Kiss Me, Oil and acrylics on canvas, 50x70 cm, 2019  Christina Michalopoulou©

Kiss Me, Oil and acrylics on canvas, 50x70 cm, 2019 Christina Michalopoulou©

Tell us about the colors on your palette and anything new you have been experimenting with.

For a long time, my palette looked like the 50 shades of nude. Skin tones mixing each other like bodies lying down on a canvas bed. My palette has recently dramatically changed, experimenting with black, cobalt blue, cadmium yellow, and grey, taking me from the photorealistic approach of human bodies to the splashing bursts of abstraction.

There’s a lot of painting on the market these days. How do you differentiate yours from the rest? What do you feel makes your work unique and truly your own?

My work challenges the viewer to confront and doubt various preconceived ideas about beauty, desire, femininity, the human skin, and the movement of a body in space. 

Through my paintings, beauty gets hard, no longer immortalization of the human form in its impeccable beauty but a desperate flirtation with mortality.

Let It Rip,  Oil and acrylics on canvas, 50x70 cm, 2019  Christina Michalopoulou©

Let It Rip, Oil and acrylics on canvas, 50x70 cm, 2019 Christina Michalopoulou©

Is there a piece you consider a “breakthrough” in your career? 

Many paintings have hunted me, changed me, made me confront truths about myself and inner fears like “Mamma,” “Selfie of a mastectomy,” or “Cocoon.” But, I think that “Hands,” my first painting made eight years ago, revealed the unspoken, until then, truth, that I had to leave everything behind to be an artist. It was a turning point. 

And what is your aim as an artist?

Lately, I am focusing on finding a way to create paintings that will help people feel good. I need to make something that will calm my soul, give me balance and peace of mind. There is too much hardness, too much violence, and too much isolation out there, especially under the COVID-19 circumstances. I feel a constant need to break away from this circle of misery and sadness and create artworks that will get the viewer to a better place.

Hug Me, Oil and acrylics on canvas, 50x70 cm, 2019  Christina Michalopoulou©

Hug Me, Oil and acrylics on canvas, 50x70 cm, 2019 Christina Michalopoulou©

They say if you could be anything but an artist, don’t be an artist. What career are you neglecting right now by being an artist?

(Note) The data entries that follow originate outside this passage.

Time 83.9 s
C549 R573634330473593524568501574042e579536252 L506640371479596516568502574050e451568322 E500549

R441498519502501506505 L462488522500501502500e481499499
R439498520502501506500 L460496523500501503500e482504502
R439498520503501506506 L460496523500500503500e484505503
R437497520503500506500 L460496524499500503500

Being an artist was a decision I got when I was 35, in a period that I felt strongly the need to make some serious changes in my life. Till then, I already had a satisfying career in Marketing and advertising agencies for 11 years and also had created a successful brand, “Happyrooms”, with handmade christening and newborn goods. I still maintain the love for my first “child’, “Happyrooms” I chose to combine it with my new love, painting, rather than neglect it, and till now, it works pleasantly. Happyrooms takes care of the child in me, and painting takes care of the adult in me. 

The art world is in such a crisis nowadays that I don’t know if many of us can neglect a parallel career.